El escenario se repite en Valparaíso, en Concepción, en Antofagasta, entre otras ciudades, y también con particular violencia en las poblaciones de la periferia capitalina, como San Bernardo, donde quedó ciega Fabiola. Pero mientras la fuerza policial se concentra en contener las manifestaciones, la violencia delictual se ha desenvuelto sin freno. Supermercados, bancos, farmacias, tiendas de retail, bodegas y comercios menores han sido arrasados por el fuego y por los saqueos en diversos puntos del país, pero los barrios más pobres son los que han recibido este golpe con mayor fuerza: en muchos casos, esos locales destruidos eran el único punto de acceso a ciertos bienes dentro de estos territorios. Aún no está claro si los ataques han sido espontáneos u organizados, ni cuál es la identidad o el perfil de los que participan en ellos. Las investigaciones que lleva adelante el Ministerio Público implican ahora una tarea maratónica para todo el aparato de justicia chileno.
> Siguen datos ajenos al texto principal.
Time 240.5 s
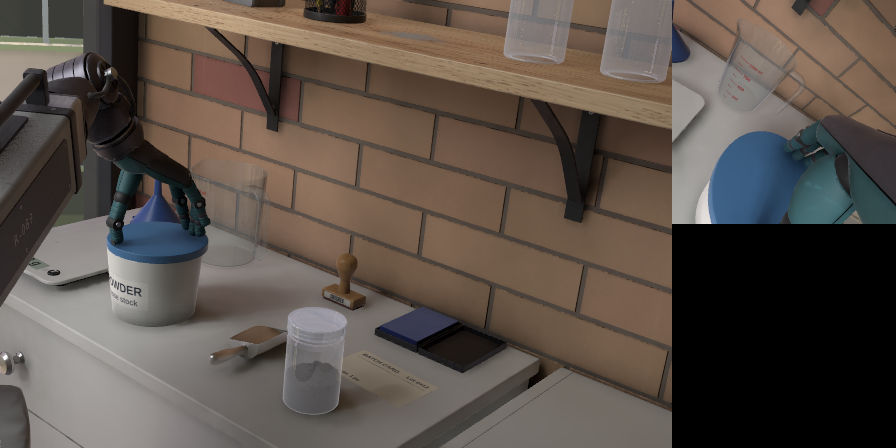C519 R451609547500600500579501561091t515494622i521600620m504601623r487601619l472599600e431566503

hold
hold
“La Fiscalía ha iniciado 2.974 causas por violencia institucional”, dijo este lunes 2 Rodrigo Bustos, un representante del Indh ante la Cámara de Diputados. Para ilustrar la situación ante la audiencia, Bustos usó el ejemplo del Servicio Médico Legal, la institución a cargo de las autopsias y otros exámenes claves en este tipo de investigaciones judiciales. “Antes de esta explosión de causas, [en el servicio] había muchas dificultades para la realización del protocolo de Estambul, que es una pericia que se requiere para las causas de tortura. En muchos casos se estaba citando a las víctimas para seis o nueve meses de ocurridos los hechos. Eso antes de este período. Ahora imagínense”, sostuvo Bustos.
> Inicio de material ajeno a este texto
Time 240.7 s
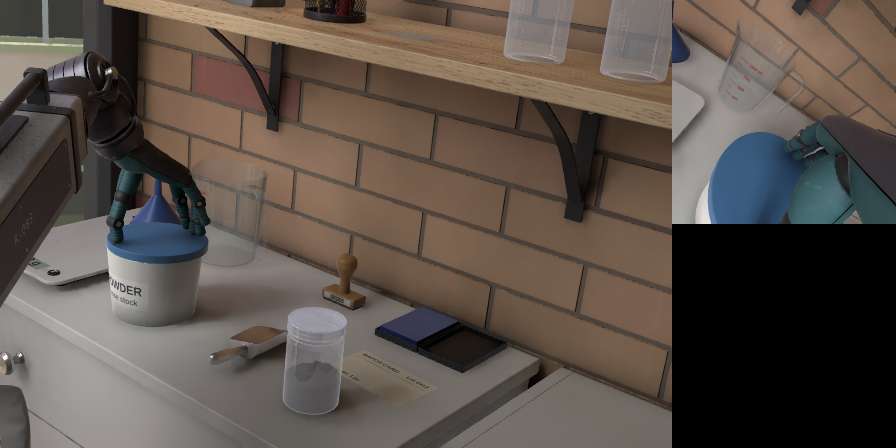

Respecto al origen y los responsables de la violencia contra la propiedad pública y privada, el viernes 29 de noviembre surgieron algunas luces desde la Fiscalía Sur de la región metropolitana, una fiscalía que ha arrestado a más de mil personas por saqueos desde que comenzaron las protestas, según información publicada por La Tercera (27-XI-19). La fiscal jefa de Robos de esa repartición dio a conocer la línea investigativa que se abrió tras la captura de un clan familiar implicado en los saqueos que cuenta con antecedentes por narcotráfico. Frente al hecho, dijo, existen dos hipótesis: una es la búsqueda del lucro a partir de la venta de los artículos, y la otra, la entrega de los bienes en las poblaciones como una especie de caridad y de lealtad a sus clanes.
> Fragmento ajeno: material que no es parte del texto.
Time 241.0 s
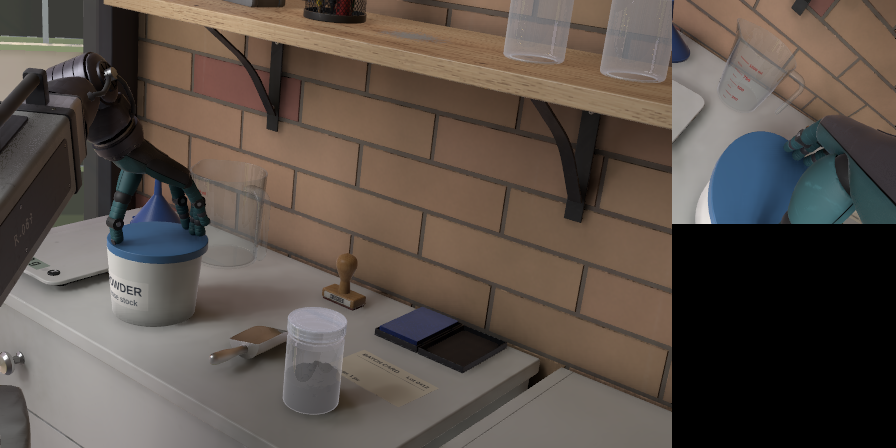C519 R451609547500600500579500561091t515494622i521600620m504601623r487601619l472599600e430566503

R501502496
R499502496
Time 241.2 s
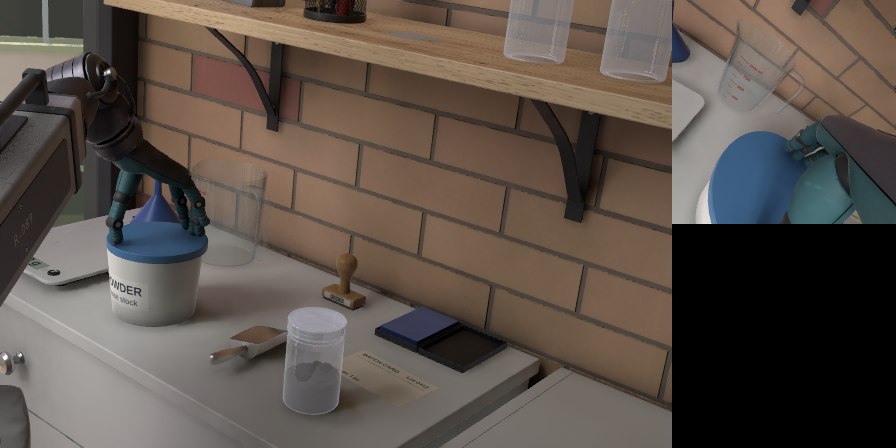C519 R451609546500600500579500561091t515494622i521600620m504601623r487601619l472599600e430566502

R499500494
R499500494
Mientras tanto, la Cámara de Diputados aprobó y despachó al Senado una ley que tipifica como delito la alteración a la “paz pública”, que castiga con cinco años de cárcel los bloqueos al tránsito y la construcción de barricadas, entre otras acciones. Ad portas de su aprobación también se encuentra la ley propuesta por el gobierno que permitirá convocar a las fuerzas armadas, sin decretar un estado de excepción, para resguardar “infraestructura crítica”. Un proyecto que ha causado polémica porque eximiría a los militares de la responsabilidad penal bajo criterio presidencial. Una medida que las fuerzas armadas ya le habían pedido a Piñera a mediados de noviembre, cuando estuvo a punto de convocarlas nuevamente a las calles.